Régler les rapports entre ce qui est donné dans l’existence humaine et ce qui paraît le dépasser, voilà une deuxième généralité qui rend bien compte de la pratique et de l’immersion dans le réseau, car ne l’oublions pas, « la machine se suffit à elle-même, à défaut elle se suffit du branchement avec d’autres machines » (Gauthier, 2002). Mais comme Cazeneuve l’a également bien repéré à propos du rite et du « numineux » : « [l’homme] Son action, son existence même lui semblent comporter une marge d’indétermination, par là même d’insécurité. [...] Quand (il) a le sentiment du numineux, de ce qui lui échappe, il est tenté à la fois de s’en écarter et de s’en servir, ou bien, tout à la fois, de se préserver de ses dangers et de se mettre sous sa protection ». N’est-ce pas là une version bien dramatique de ce qui se veut avant tout ludique, festif et gratuit ? Eh d’abord tu l’as fait, toi, la flash mob avant d’en parler ?
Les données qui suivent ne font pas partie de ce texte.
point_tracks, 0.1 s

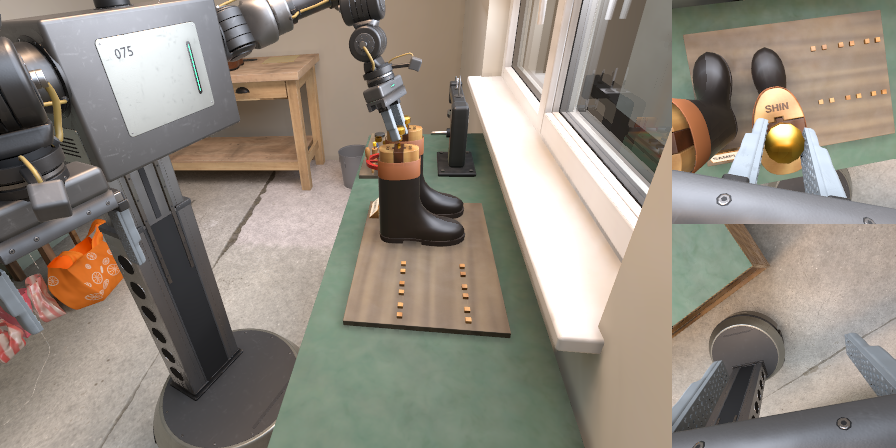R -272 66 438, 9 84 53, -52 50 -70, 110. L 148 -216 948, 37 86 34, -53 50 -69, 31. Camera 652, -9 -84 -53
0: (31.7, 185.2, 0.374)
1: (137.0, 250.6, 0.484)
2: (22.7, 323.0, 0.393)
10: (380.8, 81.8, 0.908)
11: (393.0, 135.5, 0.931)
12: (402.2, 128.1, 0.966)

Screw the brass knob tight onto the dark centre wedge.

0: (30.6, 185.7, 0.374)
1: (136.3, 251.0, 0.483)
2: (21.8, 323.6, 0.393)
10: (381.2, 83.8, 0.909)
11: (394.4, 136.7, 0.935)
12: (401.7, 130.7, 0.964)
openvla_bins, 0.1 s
Développant les réflexions entamées sur ce forum, dans le billet qui précède, Bernard Guelton vient de publier une intéressante analyse des Cérémonies éclairs sur le site d’ Agglo.
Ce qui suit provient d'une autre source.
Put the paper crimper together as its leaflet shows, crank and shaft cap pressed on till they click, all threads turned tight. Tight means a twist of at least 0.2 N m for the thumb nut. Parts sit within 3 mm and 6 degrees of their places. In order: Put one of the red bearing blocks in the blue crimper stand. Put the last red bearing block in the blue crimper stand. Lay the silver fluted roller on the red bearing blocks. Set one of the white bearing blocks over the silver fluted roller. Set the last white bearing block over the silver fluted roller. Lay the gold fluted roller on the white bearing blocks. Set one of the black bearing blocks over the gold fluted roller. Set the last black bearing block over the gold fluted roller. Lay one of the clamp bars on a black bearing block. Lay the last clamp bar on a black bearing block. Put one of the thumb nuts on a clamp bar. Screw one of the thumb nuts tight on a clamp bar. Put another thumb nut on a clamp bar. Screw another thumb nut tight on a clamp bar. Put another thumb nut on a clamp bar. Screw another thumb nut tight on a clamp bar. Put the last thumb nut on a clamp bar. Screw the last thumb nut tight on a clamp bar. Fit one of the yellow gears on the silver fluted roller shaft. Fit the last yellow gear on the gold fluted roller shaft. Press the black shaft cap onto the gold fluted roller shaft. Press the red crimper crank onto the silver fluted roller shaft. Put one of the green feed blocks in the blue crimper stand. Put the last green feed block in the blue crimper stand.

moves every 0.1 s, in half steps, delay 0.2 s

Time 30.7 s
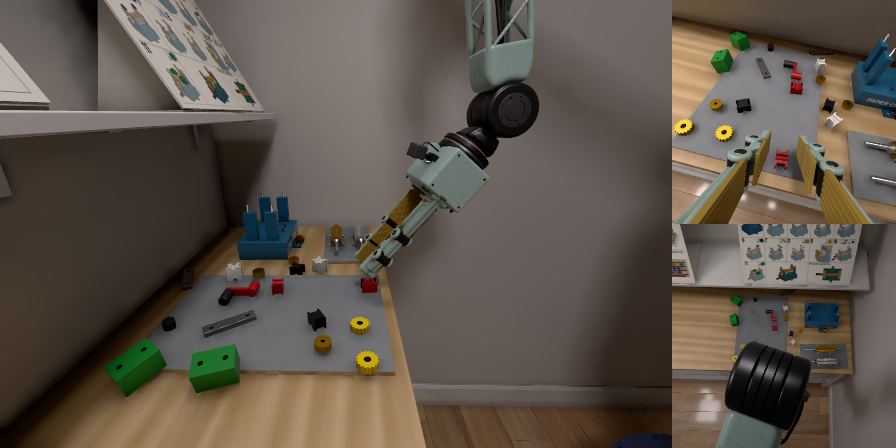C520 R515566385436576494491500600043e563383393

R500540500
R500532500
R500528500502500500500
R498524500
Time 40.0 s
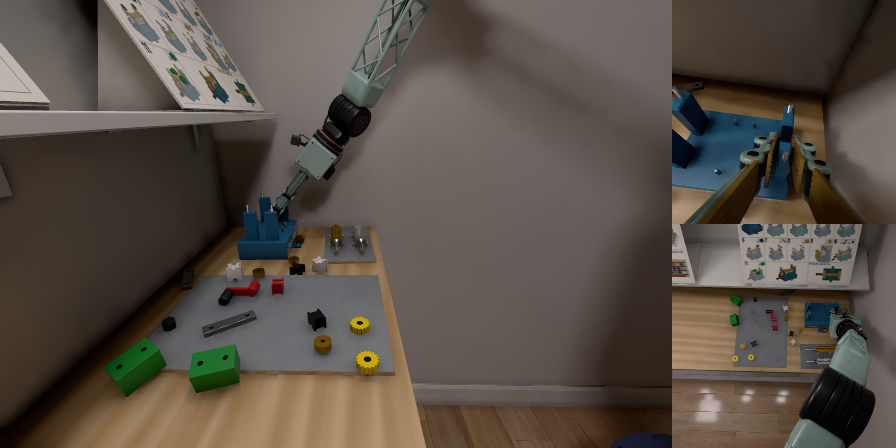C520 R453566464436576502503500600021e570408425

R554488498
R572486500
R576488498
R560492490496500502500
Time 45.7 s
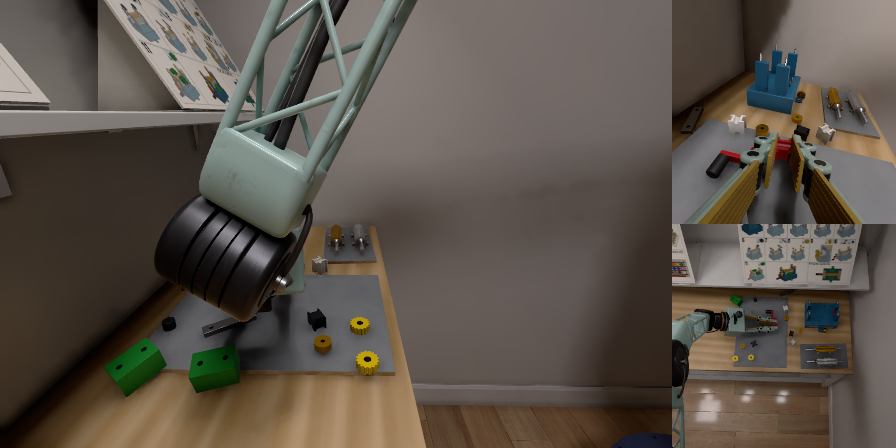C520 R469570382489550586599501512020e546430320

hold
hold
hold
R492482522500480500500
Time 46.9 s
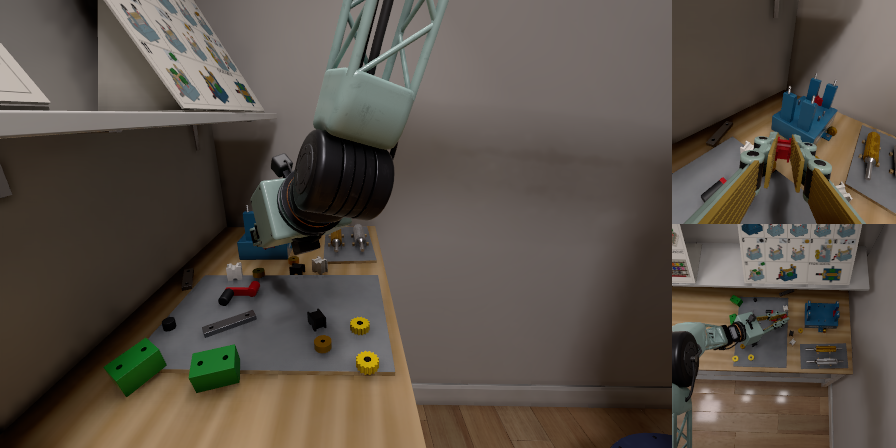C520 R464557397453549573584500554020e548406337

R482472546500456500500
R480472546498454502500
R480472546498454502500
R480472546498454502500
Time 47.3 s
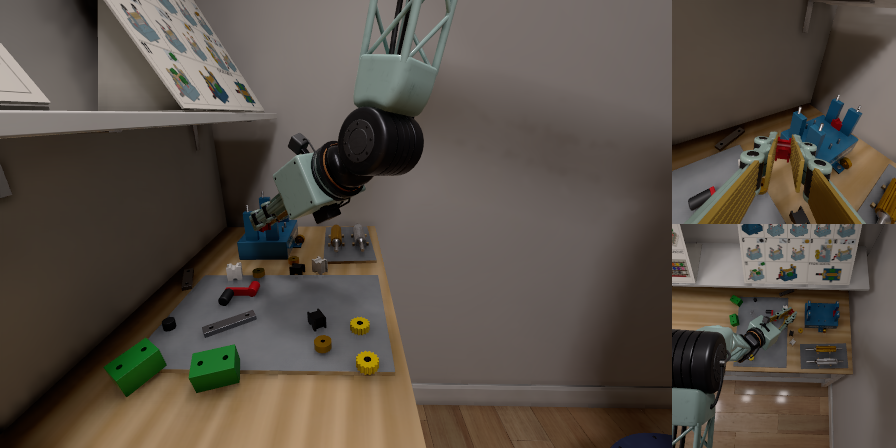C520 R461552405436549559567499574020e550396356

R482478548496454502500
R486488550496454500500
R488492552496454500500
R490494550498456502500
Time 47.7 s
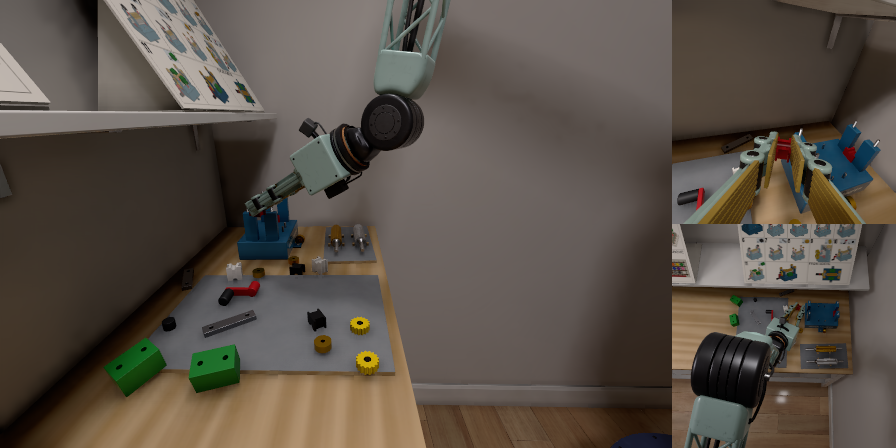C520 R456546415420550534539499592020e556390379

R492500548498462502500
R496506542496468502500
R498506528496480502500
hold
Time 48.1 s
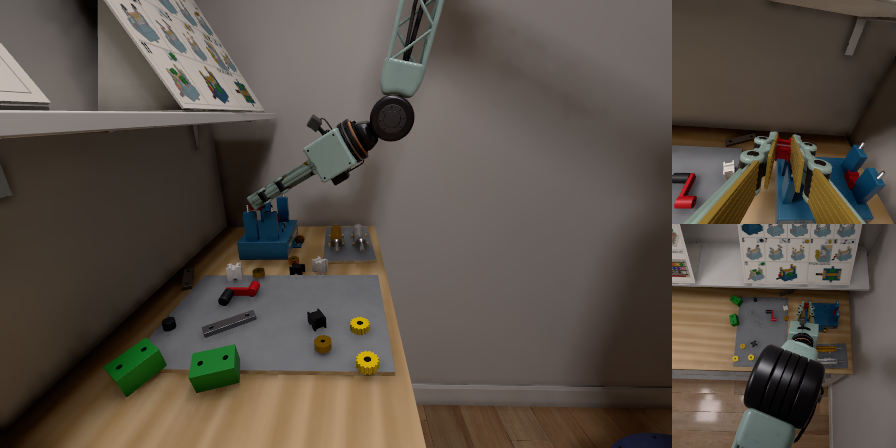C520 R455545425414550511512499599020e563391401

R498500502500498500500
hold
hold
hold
Le même article, cette fois illustré, et avec une navigation plus aisée, vient d’être publié dans la très bonne revue en ligne canadienne archée.
L’analyse de Bernard Guelton, fort argumentée, met en avant la fonction d’auto-représentation du réseau dans la cérémonie des foules éclair. Un point de vue pertinent, avec lequel il faudra compter pour qui veut pousser plus avant une réflexion sur le phénomène des flash mobs.
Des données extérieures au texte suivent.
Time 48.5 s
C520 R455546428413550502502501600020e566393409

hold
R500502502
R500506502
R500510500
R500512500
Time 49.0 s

Merci à Bernard Guelton pour ses nombreuses références à Transactiv.exe. On peut seulement regretter l’absence de références à des ressources quasi exhaustives telles que mediatic qui pointe au jour le jour toutes les nouvelles concernant les flash mobs en France (et parfois à l’étranger), ou encore CraoWiki et les nombreuses pages qui recensent sur ce site les témoignages et compte-rendus des différents flash mobs parisiens.